The Tax Dodging Bill sets out a pragmatic and balanced package of reforms to the UK system that represent some key steps the UK government can take on its own to tackle corporate tax dodging. These measures - explained in some detail in the policy brief - would make it harder for multinationals to dodge UK taxes, prevent them from getting unjustified tax breaks, make the UK tax regime more transparent, and also ensure that UK tax rules do not encourage British companies to avoid tax in developing countries.

As a set of campaign FAQ’s make clear, the effects of the UK’s biased tax rules are not limited to the UK itself, as they also incentivise overseas tax avoidance by UK-based multinationals – depriving poorer countries of tax revenues that are essential for fighting poverty. And this is clearly at odds with the UK government’s efforts to tackle global poverty and help developing countries to end their aid-dependency.

Campaigners therefore argue that the UK government should take action on tax dodging on its own, while continuing to engage in global processes to fix the international tax system.

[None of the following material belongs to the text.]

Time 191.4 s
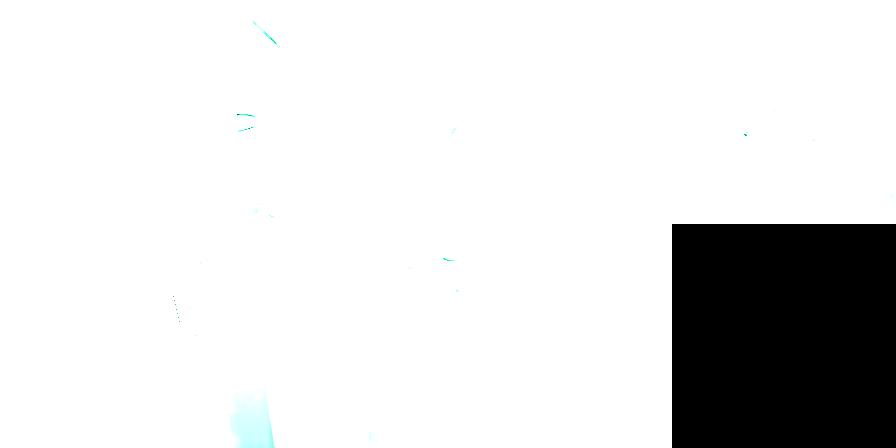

They write: “By committing to a UK Tax Dodging Bill within the first hundred days of taking office [after the general election in May 2015], UK political parties would demonstrate the UK’s commitment to tackling the problem of corporate tax dodging, showing leadership and setting the bar higher for global reform.”

However, the Tax Dodging Bill campaign recognises that stopping corporate tax avoidance in the UK and developing countries will ultimately require action at an international level. Although some official measures have been taken through the G20 group of countries and the OECD, progress remains slow and efforts don’t go far enough to prevent big companies from shifting profits and dodging tax. Oxfam are therefore proposing a World Tax Summit that would be more far-reaching and give an equal voice to those poorer countries excluded from current negotiations, which is planned to take place alongside the UN Financing for Development conference in Ethiopia in July 2015.

Share The World’s Resources is not a formal member of the Tax Dodging Bill coalition, but supports its aims as well as the essential framing of its message: that corporations must pay their fair share of taxes, as this is a key part of the established and most important system of sharing that we have (yet) created.